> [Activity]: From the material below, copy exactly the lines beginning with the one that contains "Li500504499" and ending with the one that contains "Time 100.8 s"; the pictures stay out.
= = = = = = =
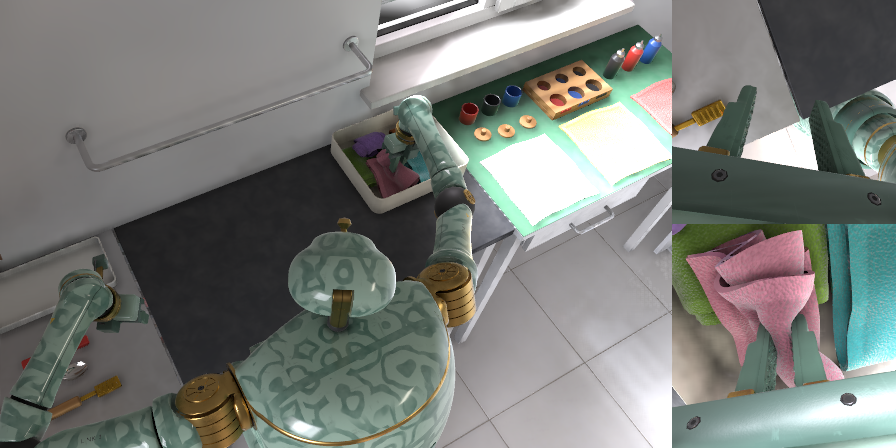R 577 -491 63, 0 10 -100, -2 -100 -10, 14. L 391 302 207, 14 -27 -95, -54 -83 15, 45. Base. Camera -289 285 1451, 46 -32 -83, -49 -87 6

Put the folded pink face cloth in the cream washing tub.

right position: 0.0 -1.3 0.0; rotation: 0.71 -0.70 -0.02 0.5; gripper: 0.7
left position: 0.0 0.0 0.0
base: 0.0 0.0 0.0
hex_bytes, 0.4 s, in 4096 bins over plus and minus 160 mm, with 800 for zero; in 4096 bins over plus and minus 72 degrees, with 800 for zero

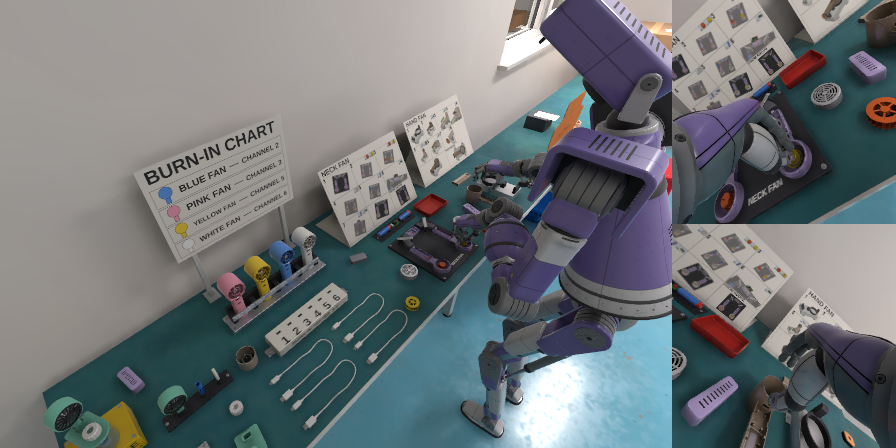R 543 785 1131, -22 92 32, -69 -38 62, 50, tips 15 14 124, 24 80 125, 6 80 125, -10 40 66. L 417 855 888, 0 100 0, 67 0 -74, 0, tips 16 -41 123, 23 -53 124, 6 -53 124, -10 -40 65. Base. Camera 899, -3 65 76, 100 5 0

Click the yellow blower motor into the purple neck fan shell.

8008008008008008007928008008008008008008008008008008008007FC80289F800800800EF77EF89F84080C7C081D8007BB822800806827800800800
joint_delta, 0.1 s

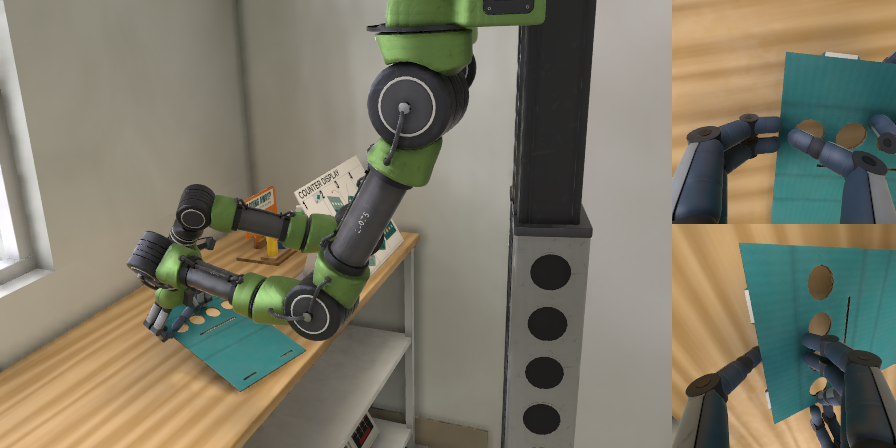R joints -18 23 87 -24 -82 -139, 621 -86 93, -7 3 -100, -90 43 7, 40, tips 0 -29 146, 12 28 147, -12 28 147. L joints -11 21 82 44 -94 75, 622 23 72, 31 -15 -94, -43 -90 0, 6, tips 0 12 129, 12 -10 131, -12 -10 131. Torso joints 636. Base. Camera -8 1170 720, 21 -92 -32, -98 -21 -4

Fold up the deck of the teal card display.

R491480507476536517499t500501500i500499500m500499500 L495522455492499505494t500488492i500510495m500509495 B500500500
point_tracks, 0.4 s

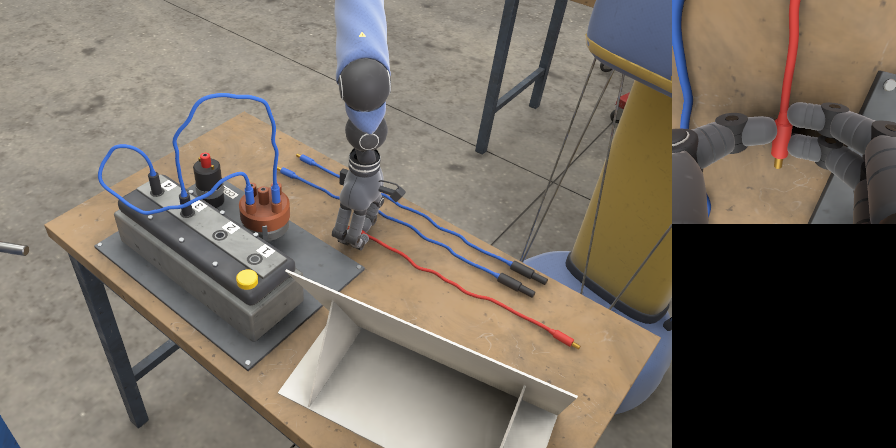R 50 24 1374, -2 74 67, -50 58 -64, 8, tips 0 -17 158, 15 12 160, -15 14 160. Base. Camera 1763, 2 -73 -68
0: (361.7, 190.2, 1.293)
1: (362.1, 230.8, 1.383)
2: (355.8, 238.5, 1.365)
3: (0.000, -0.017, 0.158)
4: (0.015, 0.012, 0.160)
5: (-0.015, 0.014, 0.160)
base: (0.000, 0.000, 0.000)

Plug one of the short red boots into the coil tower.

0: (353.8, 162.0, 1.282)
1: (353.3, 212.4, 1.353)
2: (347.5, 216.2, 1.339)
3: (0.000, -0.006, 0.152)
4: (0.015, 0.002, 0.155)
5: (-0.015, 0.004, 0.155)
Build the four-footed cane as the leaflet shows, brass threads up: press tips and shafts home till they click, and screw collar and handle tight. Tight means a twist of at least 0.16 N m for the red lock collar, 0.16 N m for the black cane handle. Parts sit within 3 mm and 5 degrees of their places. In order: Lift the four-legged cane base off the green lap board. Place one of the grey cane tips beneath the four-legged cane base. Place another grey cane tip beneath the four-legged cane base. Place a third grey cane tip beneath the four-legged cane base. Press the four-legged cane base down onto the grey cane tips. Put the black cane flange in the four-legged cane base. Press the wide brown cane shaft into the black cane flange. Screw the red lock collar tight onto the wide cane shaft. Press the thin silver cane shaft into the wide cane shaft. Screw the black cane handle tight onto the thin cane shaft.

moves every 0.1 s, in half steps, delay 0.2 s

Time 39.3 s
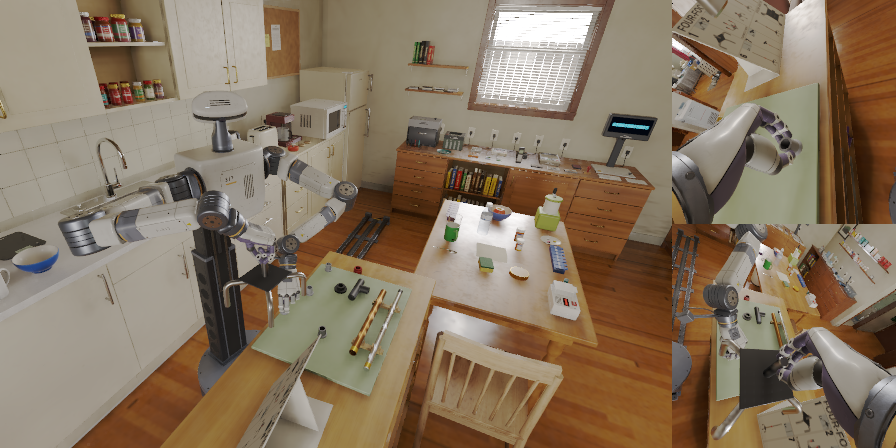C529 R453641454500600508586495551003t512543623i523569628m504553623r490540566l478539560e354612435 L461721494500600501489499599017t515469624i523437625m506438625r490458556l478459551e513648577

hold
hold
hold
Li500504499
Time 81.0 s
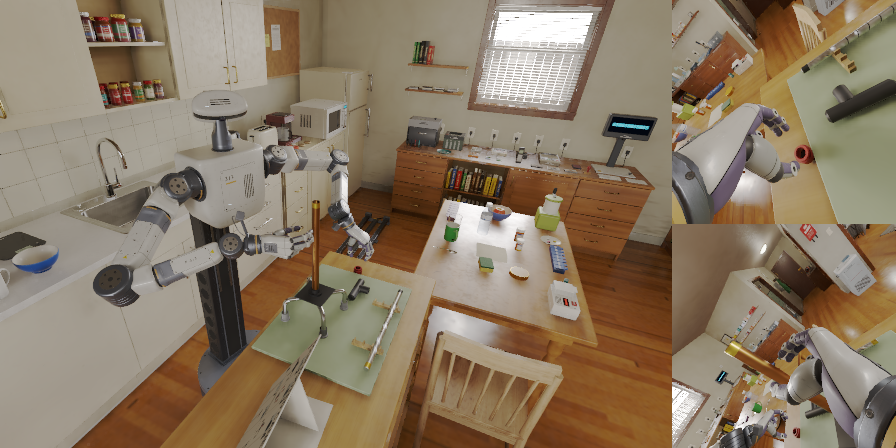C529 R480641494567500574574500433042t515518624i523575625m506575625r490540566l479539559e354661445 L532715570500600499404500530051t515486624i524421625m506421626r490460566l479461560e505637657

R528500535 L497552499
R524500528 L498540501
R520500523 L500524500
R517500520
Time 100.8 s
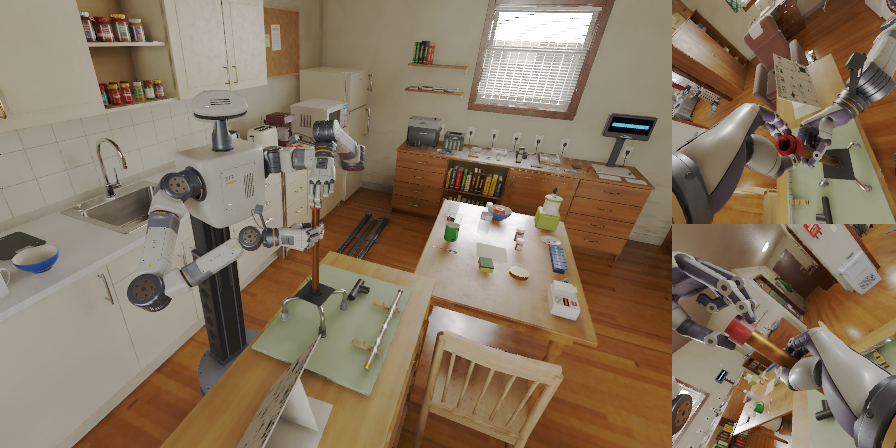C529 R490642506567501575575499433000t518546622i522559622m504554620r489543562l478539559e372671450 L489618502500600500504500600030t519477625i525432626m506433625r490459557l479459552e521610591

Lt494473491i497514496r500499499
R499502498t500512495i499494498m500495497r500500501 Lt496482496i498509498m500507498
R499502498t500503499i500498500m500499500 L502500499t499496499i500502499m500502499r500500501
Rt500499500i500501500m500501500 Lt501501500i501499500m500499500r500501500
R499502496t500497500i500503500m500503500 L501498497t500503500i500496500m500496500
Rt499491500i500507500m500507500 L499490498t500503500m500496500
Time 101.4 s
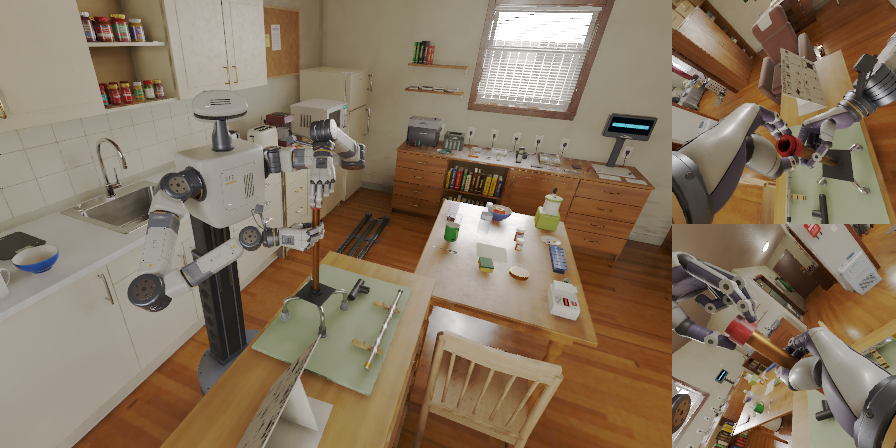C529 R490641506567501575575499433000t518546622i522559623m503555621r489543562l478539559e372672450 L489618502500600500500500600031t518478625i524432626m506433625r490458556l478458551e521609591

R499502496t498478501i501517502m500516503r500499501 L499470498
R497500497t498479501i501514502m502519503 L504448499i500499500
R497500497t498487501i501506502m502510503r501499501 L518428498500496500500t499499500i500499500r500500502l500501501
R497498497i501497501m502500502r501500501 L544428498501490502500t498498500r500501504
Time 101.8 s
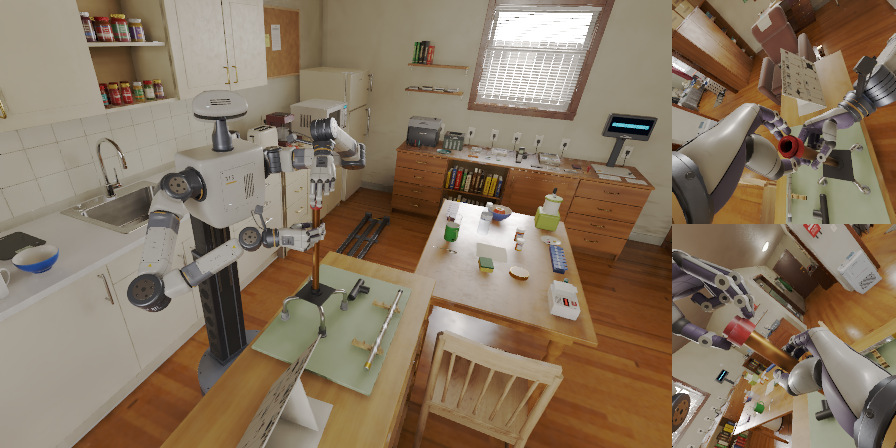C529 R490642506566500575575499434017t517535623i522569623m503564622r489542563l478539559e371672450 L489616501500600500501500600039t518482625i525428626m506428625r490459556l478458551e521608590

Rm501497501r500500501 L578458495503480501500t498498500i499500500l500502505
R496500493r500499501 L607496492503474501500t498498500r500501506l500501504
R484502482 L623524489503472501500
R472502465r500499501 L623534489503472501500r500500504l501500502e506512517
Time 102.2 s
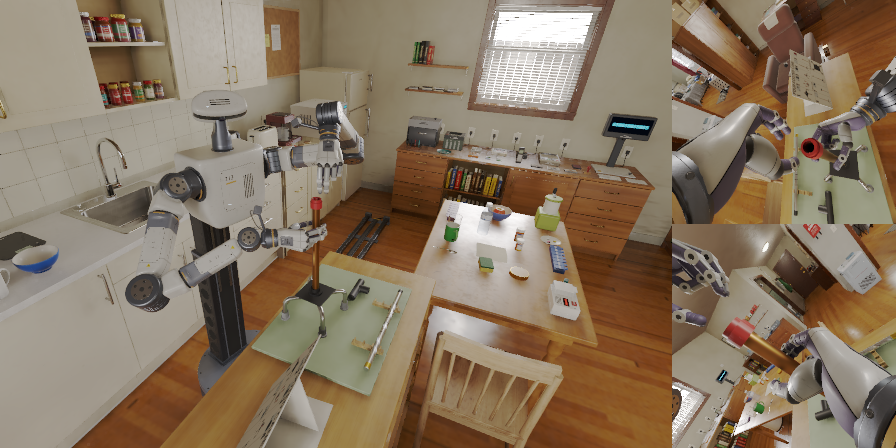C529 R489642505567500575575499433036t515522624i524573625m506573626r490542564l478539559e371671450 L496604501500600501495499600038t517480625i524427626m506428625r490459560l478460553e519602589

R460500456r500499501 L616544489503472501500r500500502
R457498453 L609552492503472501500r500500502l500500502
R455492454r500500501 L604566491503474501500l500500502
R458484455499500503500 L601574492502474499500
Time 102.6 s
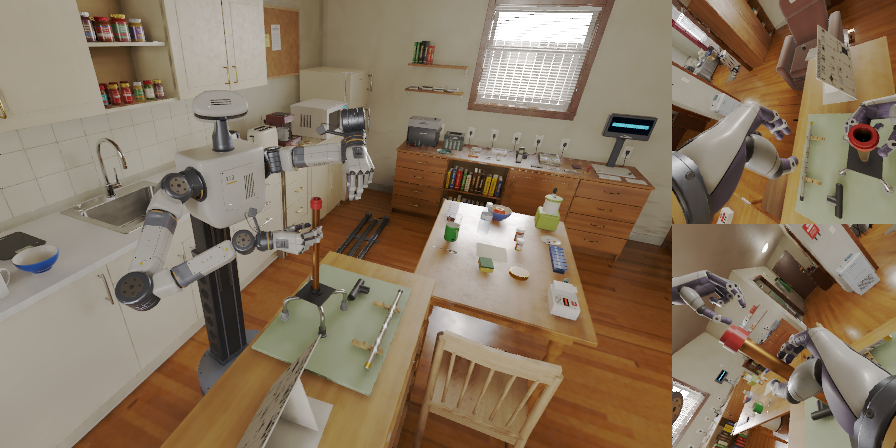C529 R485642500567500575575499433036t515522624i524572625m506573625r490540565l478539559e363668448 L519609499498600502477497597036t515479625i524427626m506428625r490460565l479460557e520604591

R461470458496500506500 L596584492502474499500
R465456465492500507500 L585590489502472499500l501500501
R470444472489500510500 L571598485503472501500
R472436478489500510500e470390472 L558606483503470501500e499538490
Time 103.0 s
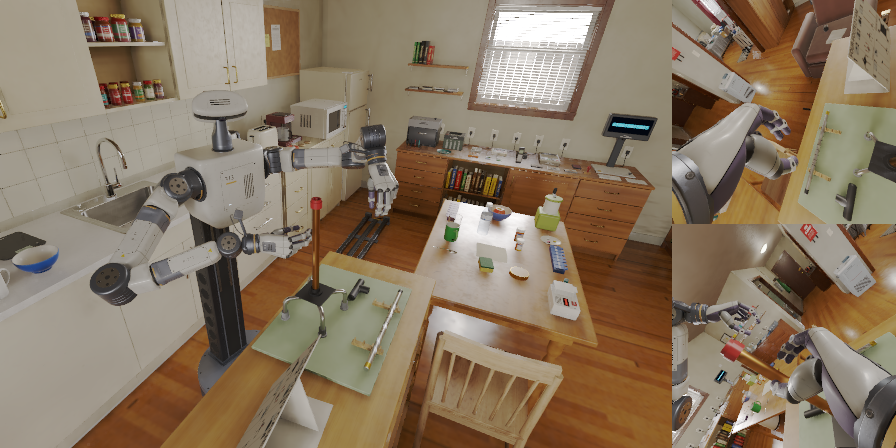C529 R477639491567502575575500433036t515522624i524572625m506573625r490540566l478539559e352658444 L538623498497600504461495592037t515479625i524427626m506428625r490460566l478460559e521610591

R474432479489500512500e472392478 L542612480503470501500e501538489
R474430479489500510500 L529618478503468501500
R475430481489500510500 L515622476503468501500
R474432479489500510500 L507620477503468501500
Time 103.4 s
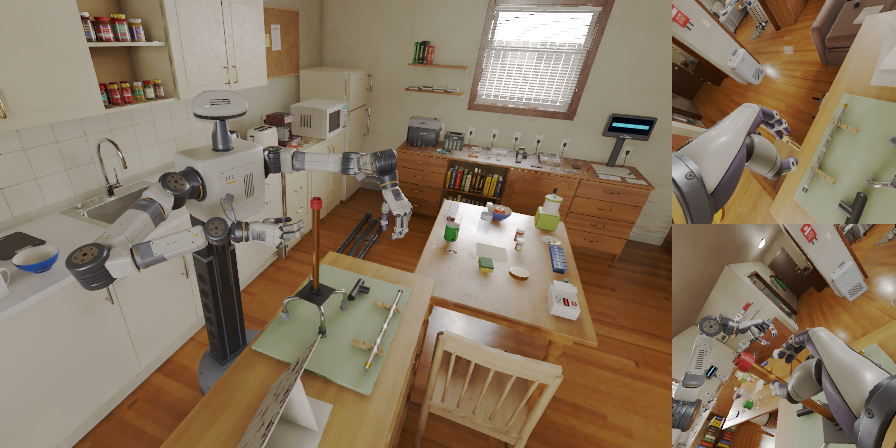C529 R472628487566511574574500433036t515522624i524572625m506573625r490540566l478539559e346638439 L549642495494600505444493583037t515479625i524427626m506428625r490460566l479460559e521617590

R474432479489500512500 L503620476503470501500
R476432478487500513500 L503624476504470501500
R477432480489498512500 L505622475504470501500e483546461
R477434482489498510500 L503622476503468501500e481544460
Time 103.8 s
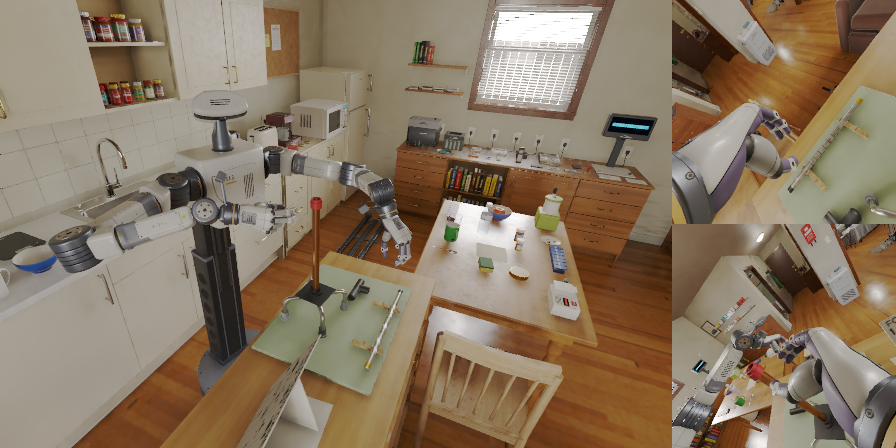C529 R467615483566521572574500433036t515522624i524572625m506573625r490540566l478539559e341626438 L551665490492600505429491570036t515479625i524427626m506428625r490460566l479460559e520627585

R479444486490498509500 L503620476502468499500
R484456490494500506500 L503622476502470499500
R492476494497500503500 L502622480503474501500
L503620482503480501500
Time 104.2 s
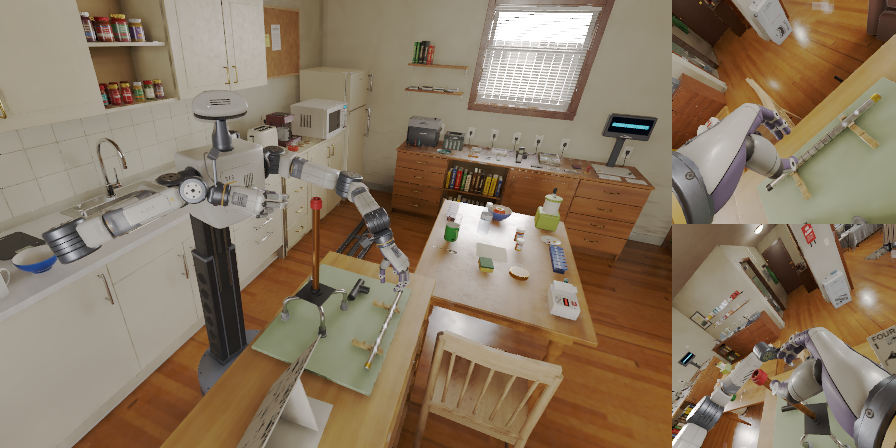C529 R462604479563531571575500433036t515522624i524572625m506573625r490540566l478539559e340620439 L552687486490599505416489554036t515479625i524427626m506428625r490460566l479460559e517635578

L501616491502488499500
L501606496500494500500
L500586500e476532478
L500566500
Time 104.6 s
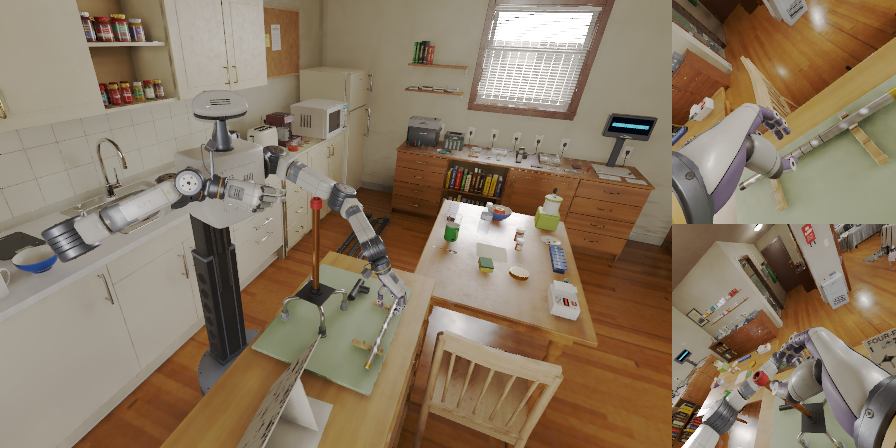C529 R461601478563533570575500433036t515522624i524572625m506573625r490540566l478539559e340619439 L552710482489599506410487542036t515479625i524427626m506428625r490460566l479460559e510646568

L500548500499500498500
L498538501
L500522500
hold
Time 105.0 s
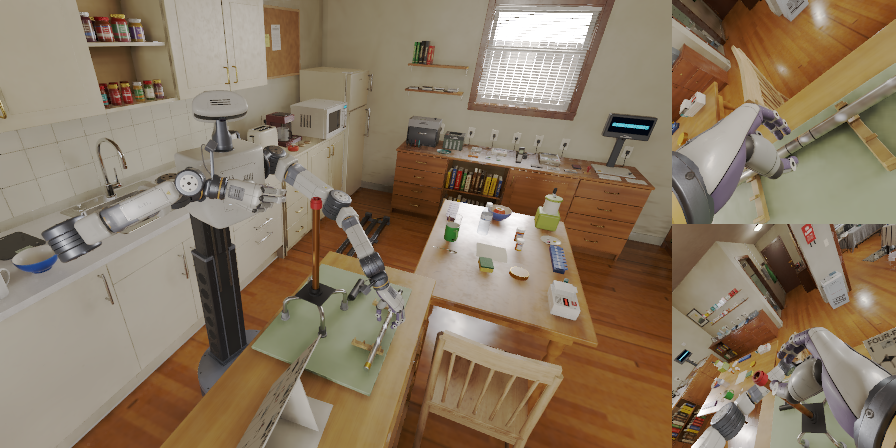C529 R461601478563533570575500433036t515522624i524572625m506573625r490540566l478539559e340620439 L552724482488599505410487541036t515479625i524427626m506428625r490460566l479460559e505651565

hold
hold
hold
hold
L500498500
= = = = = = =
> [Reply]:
Li500504499
Time 81.0 s
C529 R480641494567500574574500433042t515518624i523575625m506575625r490540566l479539559e354661445 L532715570500600499404500530051t515486624i524421625m506421626r490460566l479461560e505637657

R528500535 L497552499
R524500528 L498540501
R520500523 L500524500
R517500520
Time 100.8 s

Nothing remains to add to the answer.